SOCRadar Supply Chain Intelligence module

In addition, intelligence information about recent campaigns in attack categories can also be critical for your business. Campaigns can be defined as a group of unauthorized intrusion activities carried out over a certain period with common goals and objectives. The typical feature of these activities may or may not be directly and individually linked to a specific threat actor. Therefore, you can follow these threat elements spread over a very wide area on the SOCRadar Campaign page and develop strategies by gaining insight into country and sector-based targets.

SOCRadar Labs, Campaigns Page

Conclusion

Strategic threat intelligence can help organizations reset the corporate culture, shifting cybersecurity accountability from its silo and elevating cyber risk understanding and decision-making to business leaders. An important way to bridge the gap so that cyber issues and solutions are relevant and understandable to the C-suite and boardroom is to look at cyber threats through the lens of threat intelligence. A powerful way to start is to create the “blueprint” for each business unit in your organization using the key questions highlighted above in a structured way and shoot for delivering a finished intelligence product that provides the business unit leader with insight and context into where they stand on cyber threats and what actions they can take to mitigate these threats to their business unit.

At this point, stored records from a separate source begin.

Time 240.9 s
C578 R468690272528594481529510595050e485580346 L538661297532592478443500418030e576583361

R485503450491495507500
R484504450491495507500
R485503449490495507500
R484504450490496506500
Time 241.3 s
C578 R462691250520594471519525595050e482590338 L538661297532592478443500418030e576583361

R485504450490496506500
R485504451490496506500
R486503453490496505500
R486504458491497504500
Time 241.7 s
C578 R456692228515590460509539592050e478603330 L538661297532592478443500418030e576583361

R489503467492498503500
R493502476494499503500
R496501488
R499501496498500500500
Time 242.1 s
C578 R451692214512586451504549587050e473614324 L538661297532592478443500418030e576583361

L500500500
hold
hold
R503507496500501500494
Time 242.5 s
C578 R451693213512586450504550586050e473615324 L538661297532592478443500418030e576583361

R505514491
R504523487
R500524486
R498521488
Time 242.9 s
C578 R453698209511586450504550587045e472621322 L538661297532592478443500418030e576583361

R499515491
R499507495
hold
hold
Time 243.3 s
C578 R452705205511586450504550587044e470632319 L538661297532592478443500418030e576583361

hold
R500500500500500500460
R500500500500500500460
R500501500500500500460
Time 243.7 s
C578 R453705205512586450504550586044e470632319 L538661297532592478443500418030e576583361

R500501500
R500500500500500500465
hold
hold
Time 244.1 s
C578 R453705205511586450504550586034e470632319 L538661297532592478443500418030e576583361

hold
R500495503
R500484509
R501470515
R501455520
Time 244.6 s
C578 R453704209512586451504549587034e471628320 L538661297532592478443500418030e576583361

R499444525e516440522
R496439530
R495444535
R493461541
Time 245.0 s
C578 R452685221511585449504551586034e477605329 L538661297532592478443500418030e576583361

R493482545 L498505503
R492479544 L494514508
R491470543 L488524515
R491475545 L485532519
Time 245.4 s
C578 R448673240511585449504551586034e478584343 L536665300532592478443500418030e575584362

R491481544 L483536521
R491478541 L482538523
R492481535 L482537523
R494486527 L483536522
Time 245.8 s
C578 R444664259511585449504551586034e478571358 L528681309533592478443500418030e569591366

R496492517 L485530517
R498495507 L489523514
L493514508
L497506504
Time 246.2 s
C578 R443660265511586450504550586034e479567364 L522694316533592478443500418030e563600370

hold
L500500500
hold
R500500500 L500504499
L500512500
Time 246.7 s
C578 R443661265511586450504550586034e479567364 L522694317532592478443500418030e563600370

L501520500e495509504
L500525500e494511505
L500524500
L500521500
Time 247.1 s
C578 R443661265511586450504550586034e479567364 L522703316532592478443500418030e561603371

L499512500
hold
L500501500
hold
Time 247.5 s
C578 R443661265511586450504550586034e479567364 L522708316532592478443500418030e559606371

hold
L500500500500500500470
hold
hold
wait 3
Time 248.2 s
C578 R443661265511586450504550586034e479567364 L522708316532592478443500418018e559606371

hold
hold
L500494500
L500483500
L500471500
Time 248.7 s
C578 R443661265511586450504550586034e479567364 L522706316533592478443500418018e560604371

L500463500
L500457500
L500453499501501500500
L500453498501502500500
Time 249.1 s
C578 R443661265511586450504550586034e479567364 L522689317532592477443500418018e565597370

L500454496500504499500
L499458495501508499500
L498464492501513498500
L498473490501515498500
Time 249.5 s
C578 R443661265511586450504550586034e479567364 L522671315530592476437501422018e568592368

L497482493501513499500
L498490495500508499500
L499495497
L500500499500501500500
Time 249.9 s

Ultimately, strategic CTI should drive your cybersecurity program and approach. It ensures your organizational strategy is linked to your cyber risk management and lays the groundwork for more meaningful risk assessments and threat impact analysis to help you move to a more proactive stance that improves your overall cyber hygiene.

Organizations not only need to develop sufficient capabilities to protect themselves but also to do so at a reasonable and predictable cost. For providing and enabling a formation of a threat intelligence practice, it has been recommended to examine and explore CTI solutions on how to ingest and acquire threat intelligence information properly and integrate it into your decision-making process.